A argumentação observada até o momento mostra que no acontecimento analisado é apresentada uma proposta para sua realização, uma solução. Essa solução é apresentada por alguém que ocupa um lugar social que lhe permite assumir a palavra e que legitima o que está sendo dito, de um lugar social de locutor-geógrafo que apresenta uma proposta para a “ocupação” do Oeste a partir da realização da marcha para Oeste. Desse modo, o argumento da solução única é sustentado por este enunciado enquanto realizado pelo locutor-geógrafo.

Consideraremos agora uma outra sequência. Nela é apresentado um argumento relacionado à solução proposta para a realização da marcha. Esse argumento é apresentado pela incidência da preposição “além de”30

que é utilizada como um operador argumentativo, conforme segue:

(6)“Essa solução, além de fazer anteceder de um século a marcha para o Oeste, terá a inestimável vantagem de atender a uma necessidade política, econômica e social sul-americana, ligando intimamente varias nações do Continente por uma vasta rêde interna de navegação, que será a propulsora de formidável progresso comum”.

Podemos parafrasear esse enunciado da seguinte forma:

7a. Essa solução fará anteceder de um século a marcha para o Oeste.

7b. Essa solução terá a inestimável vantagem de atender a uma necessidade política, econômica e social sul-americana.

7c. Essa solução ligará intimamente varias nações do Continente.

30 Em relação aos limites de categorias entre as preposições, conjunções e advérbios e à consideração dessas

7d. Essa solução desenvolverá uma vasta rêde interna de navegação.

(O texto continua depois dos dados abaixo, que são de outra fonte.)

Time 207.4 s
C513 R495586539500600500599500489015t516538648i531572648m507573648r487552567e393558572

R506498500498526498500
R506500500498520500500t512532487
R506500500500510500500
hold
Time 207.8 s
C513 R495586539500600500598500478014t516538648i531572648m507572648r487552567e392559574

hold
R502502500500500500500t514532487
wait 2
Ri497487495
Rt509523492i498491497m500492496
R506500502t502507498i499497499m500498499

7e. A vasta rêde interna de navegação que será desenvolvida a partir dessa solução, será a propulsora de formidável progresso comum.

Desse modo, o além de articula argumentos (7a, 7b, 7c, 7d) que indicam os resultados produzidos pela solução proposta evidenciando que há muitos argumentos que reforçam a importância da solução apresentada e a necessidade de realização da marcha para Oeste. Estes argumentos produzem o sentido de que a política da marcha que é brasileira, e que é uma proposta a ser realizada dentro do território nacional, vai além do Oeste e ultrapassa os limites do país tomando dimensões de uma política que envolve todo o continente sul-americano, inclusive produzindo um “formidável progresso comum” a todo esse continente. E eles se apresentam como acrescidos a um argumento por si já importante: “terá a inestimável vantagem de atender a uma necessidade política, econômica e social sul-americana, ligando intimamente varias nações do Continente por uma vasta rêde interna de navegação, que será a propulsora de formidável progresso comum”.

A estes argumentos se articulam de modo particular o argumento (7a) marcado pelo além de. Este argumento apresentado como lateral tem na verdade a força do argumento central. A marca do além de dá a este argumento esta diferença decisiva. O argumento principal é, assim, a antecipação em um século da marcha e de suas consequências que se configuram na própria designação de marcha: civilizar, produzir o progresso, realizar um objetivo cívico.